Facebook cracks down on vaccine misinformation

In a blog post, the Menlo Park, Calif. company said it will reject any ads containing misinformation about vaccines, remove any targeted advertising options like 'vaccine controversies,' and will no longer show or recommend content containing this type of misinformation on Instagram Explore or hashtag pages."

Submitted via IRC for FatPhil

Combatting Vaccine Misinformation

We are working to tackle vaccine misinformation on Facebook by reducing its distribution and providing people with authoritative information on the topic.

[...] Leading global health organizations, such as the World Health Organization and the US Centers for Disease Control and Prevention, have publicly identified verifiable vaccine hoaxes. If these vaccine hoaxes appear on Facebook, we will take action against them.

For example, if a group or Page admin posts this vaccine misinformation, we will exclude the entire group or Page from recommendations, reduce these groups and Pages’ distribution in News Feed and Search, and reject ads with this misinformation.

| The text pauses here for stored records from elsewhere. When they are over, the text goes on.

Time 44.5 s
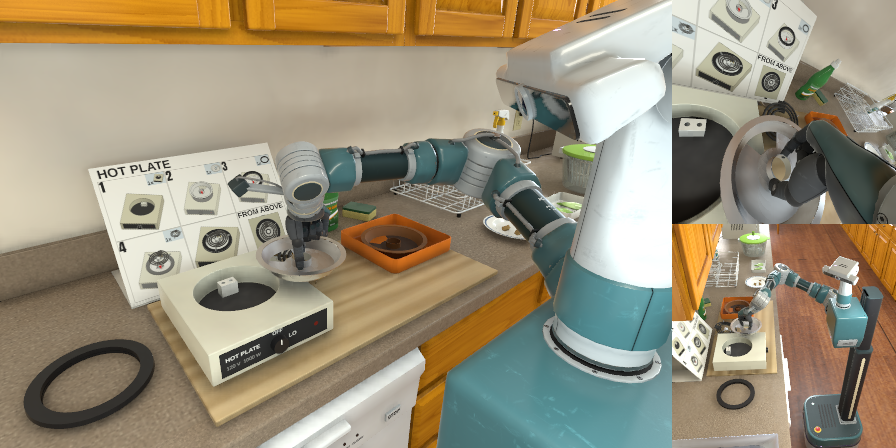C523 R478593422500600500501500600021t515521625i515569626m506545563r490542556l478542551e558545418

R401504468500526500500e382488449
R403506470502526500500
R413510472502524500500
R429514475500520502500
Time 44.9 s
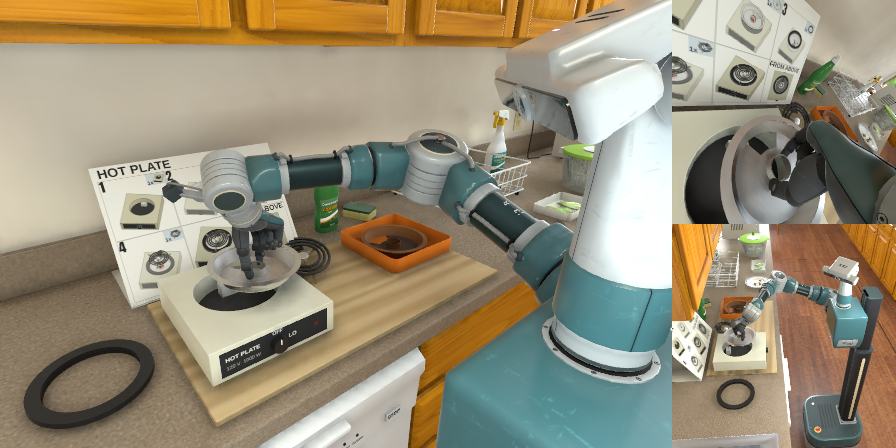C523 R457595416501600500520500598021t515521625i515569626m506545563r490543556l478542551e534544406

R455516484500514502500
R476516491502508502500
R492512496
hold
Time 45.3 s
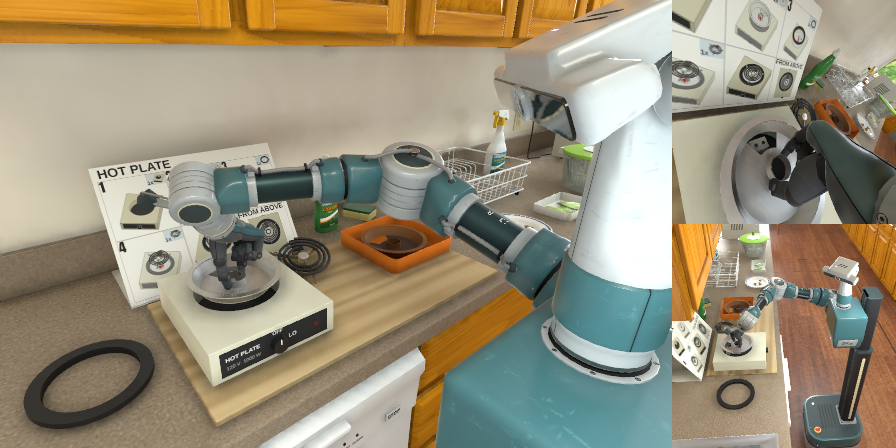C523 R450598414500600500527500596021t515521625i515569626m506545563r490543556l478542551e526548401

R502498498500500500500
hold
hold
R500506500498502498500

We also believe in providing people with additional context so they can decide whether to read, share, or engage in conversations about information they see on Facebook. We are exploring ways to give people more accurate information from expert organizations about vaccines at the top of results for related searches, on Pages discussing the topic, and on invitations to join groups about the topic. We will have an update on this soon.

We are fully committed to the safety of our community and will continue to expand on this work.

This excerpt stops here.